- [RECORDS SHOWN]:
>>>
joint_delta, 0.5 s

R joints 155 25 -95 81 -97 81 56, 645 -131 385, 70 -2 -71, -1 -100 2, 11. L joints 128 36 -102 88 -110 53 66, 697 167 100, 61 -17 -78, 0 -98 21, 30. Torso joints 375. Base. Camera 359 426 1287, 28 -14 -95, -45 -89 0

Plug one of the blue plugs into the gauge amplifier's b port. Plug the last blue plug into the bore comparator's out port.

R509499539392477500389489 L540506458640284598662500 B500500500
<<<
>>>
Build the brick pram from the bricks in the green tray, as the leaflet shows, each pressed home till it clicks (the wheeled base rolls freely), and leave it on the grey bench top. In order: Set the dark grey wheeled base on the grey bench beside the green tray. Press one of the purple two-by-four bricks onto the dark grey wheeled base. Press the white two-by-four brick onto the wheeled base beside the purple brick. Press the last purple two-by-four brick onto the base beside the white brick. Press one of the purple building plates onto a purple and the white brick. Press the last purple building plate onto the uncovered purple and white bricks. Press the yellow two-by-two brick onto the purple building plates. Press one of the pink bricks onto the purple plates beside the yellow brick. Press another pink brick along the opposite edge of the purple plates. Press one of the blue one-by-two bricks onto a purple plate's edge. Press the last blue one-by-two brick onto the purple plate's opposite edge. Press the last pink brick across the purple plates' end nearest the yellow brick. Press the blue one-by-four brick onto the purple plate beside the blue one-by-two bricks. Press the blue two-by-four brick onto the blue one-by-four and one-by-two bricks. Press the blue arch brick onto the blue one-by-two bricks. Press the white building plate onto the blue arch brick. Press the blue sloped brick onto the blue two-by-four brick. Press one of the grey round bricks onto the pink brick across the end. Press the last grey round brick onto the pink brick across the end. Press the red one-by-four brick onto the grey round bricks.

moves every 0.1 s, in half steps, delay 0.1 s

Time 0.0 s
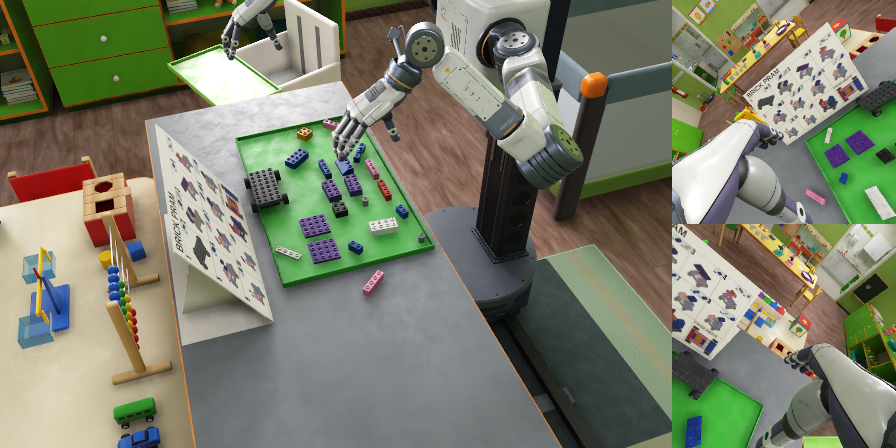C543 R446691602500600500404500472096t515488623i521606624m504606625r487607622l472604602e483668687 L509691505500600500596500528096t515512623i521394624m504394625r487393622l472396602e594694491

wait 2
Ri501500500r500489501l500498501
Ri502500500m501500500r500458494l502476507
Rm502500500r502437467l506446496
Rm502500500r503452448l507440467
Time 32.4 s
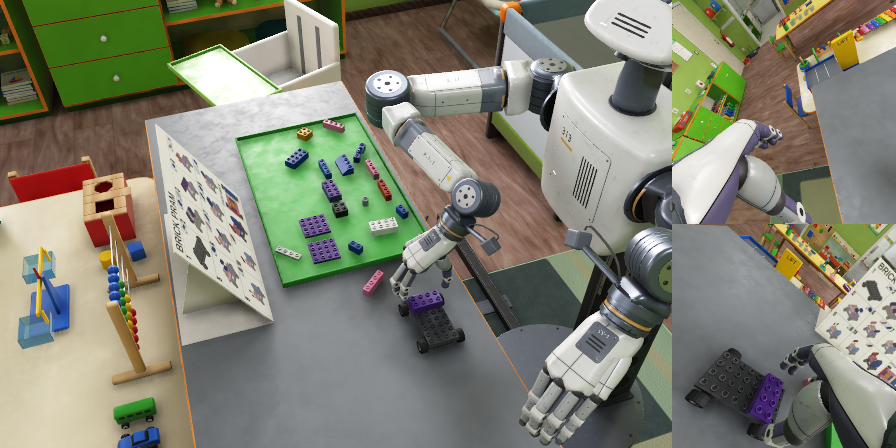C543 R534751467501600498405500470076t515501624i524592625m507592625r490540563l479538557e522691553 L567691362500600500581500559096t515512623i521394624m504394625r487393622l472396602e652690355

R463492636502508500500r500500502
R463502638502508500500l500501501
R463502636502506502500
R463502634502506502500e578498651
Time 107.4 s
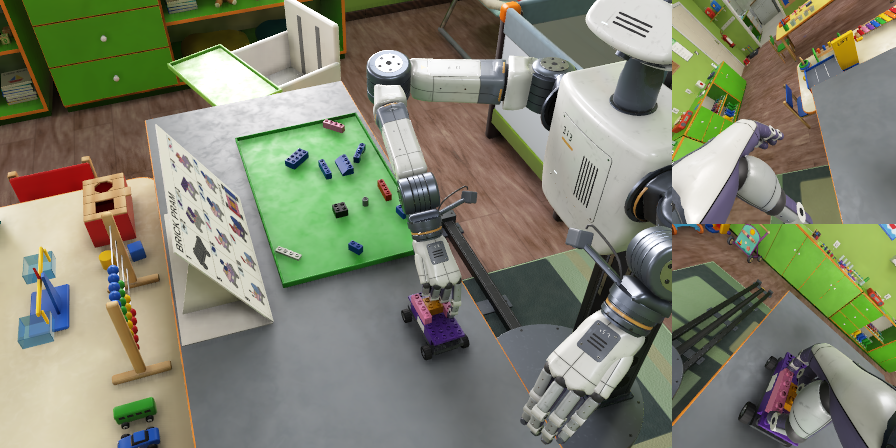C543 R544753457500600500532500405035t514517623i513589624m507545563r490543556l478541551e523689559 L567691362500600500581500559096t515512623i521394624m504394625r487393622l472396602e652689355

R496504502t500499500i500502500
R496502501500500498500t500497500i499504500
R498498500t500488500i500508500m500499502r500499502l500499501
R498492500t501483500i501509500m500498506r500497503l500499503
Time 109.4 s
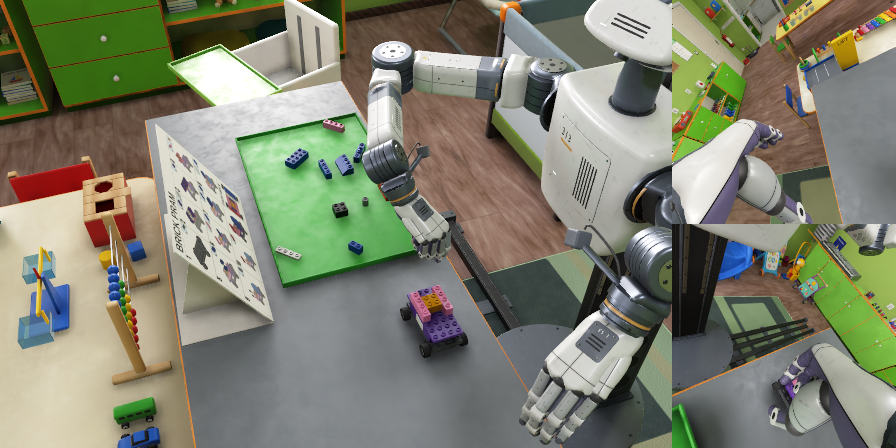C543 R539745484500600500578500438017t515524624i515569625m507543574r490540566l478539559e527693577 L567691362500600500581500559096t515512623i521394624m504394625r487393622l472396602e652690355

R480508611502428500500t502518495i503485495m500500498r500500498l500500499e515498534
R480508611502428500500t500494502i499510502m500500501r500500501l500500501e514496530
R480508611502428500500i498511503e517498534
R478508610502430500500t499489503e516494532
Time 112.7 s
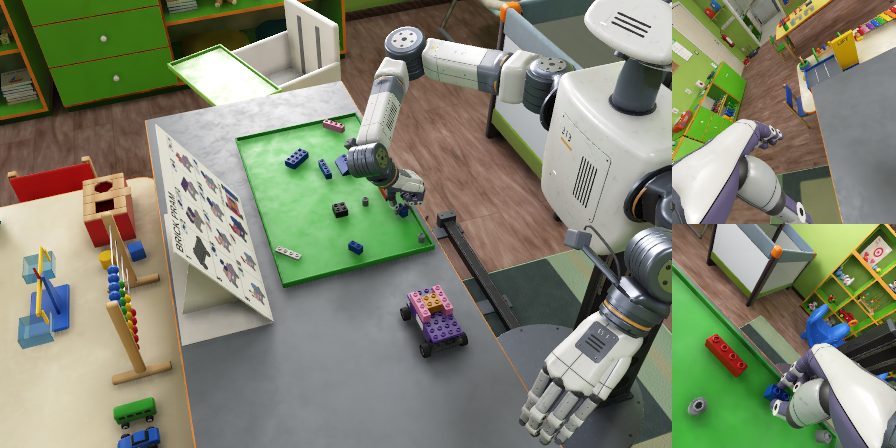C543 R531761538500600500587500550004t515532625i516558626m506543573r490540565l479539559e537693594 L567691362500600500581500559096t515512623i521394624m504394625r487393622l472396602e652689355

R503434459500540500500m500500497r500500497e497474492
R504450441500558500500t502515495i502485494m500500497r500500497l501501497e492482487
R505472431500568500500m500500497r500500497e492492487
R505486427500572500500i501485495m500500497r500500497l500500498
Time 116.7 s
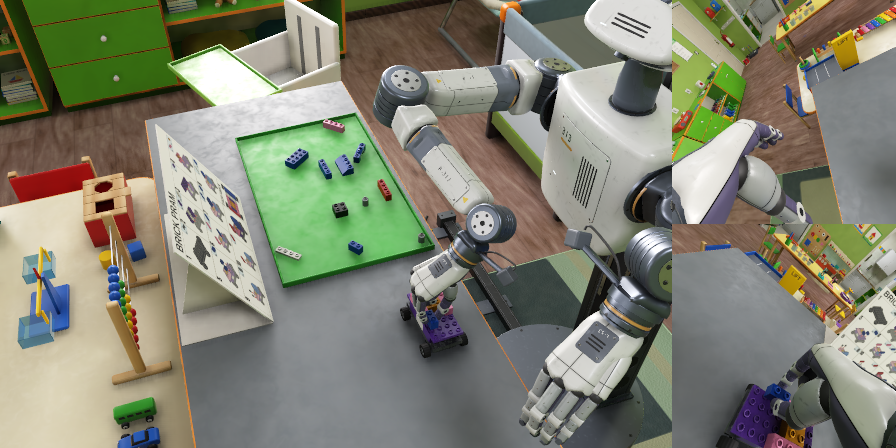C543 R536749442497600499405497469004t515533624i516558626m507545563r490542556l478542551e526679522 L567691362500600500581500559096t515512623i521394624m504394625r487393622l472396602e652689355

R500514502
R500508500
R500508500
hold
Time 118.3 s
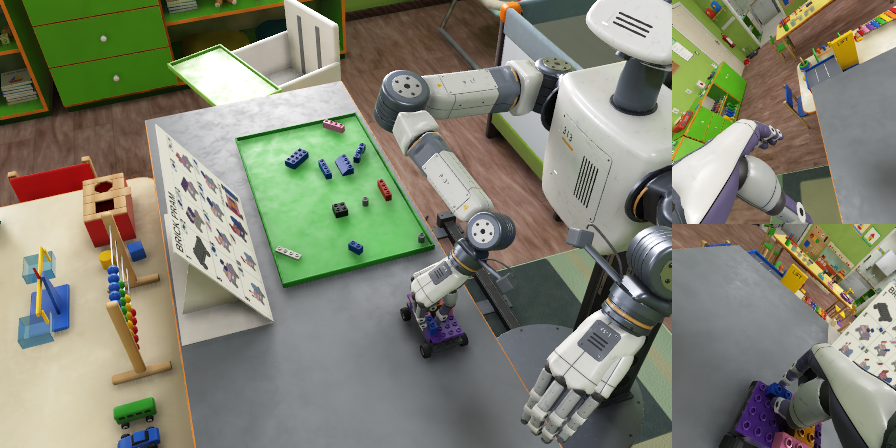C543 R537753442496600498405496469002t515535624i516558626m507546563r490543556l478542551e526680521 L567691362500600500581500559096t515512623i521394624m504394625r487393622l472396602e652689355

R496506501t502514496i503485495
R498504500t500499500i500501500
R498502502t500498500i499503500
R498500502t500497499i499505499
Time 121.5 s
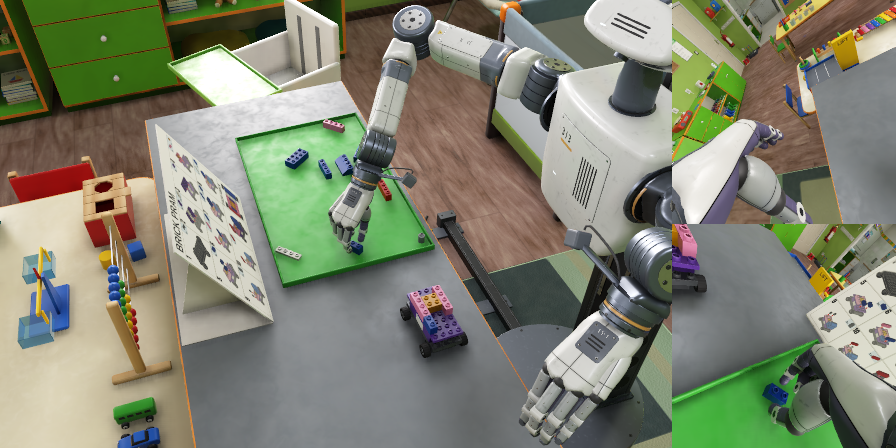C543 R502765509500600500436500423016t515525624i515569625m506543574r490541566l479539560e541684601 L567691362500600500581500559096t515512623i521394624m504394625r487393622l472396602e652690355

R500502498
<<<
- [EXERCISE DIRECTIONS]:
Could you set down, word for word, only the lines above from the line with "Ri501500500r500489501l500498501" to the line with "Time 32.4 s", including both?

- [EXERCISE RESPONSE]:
Ri501500500r500489501l500498501
Ri502500500m501500500r500458494l502476507
Rm502500500r502437467l506446496
Rm502500500r503452448l507440467
Time 32.4 s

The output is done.